DevOps engineer training requires professionals to understand the tools necessary for continuous integration and continuous deployment (CI/CD). This online DevOps training demonstrates automation using two common tools: Jenkins and Bamboo, but also explains the integration concepts that work for any other build tools such as Azure DevOps, CircleCI, Github Actions, GitLab CI, TeamCity and others. JFrog Artifactory includes a plugin for Jenkins, Bamboo, TeamCity and Azure DevOps, to facilitate better automation. These tools are commonly found in today’s DevOps environments, so this course focuses on improving corporate DevOps pipeline efficiency and demonstrates the benefits of Jenkins and Bamboo and what it can do for an organization and its development team.

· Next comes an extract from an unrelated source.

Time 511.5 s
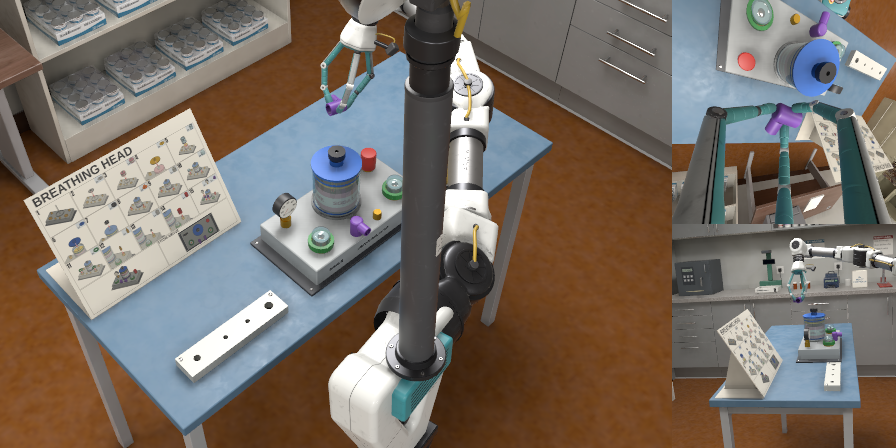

We also demonstrate DevOps in Azure and use Visual Studio as a solution for development and deployment for our DevOps training. Azure DevOps is a common DevOps solution provided both on cloud and on-premise hosted by Microsoft and used in many enterprise-grade application deployments including containerized environments.
What we will cover
- Establish a development pipeline promotion plan
- Set up build integration into automation procedures
- Explore the Jenkins plugin for Artifactory
- Discover ways to use Jenkins promotion with Artifactory
- Learn the Visual Studio and Azure DevOps development tools integration in a DevOps setting
- Learn Bamboo integration and its DevOps benefits
Note: To complete this course, please focus on the general topics first and then complete the technology sections that are relevant for you.
Who should take this DevOps for Engineers course?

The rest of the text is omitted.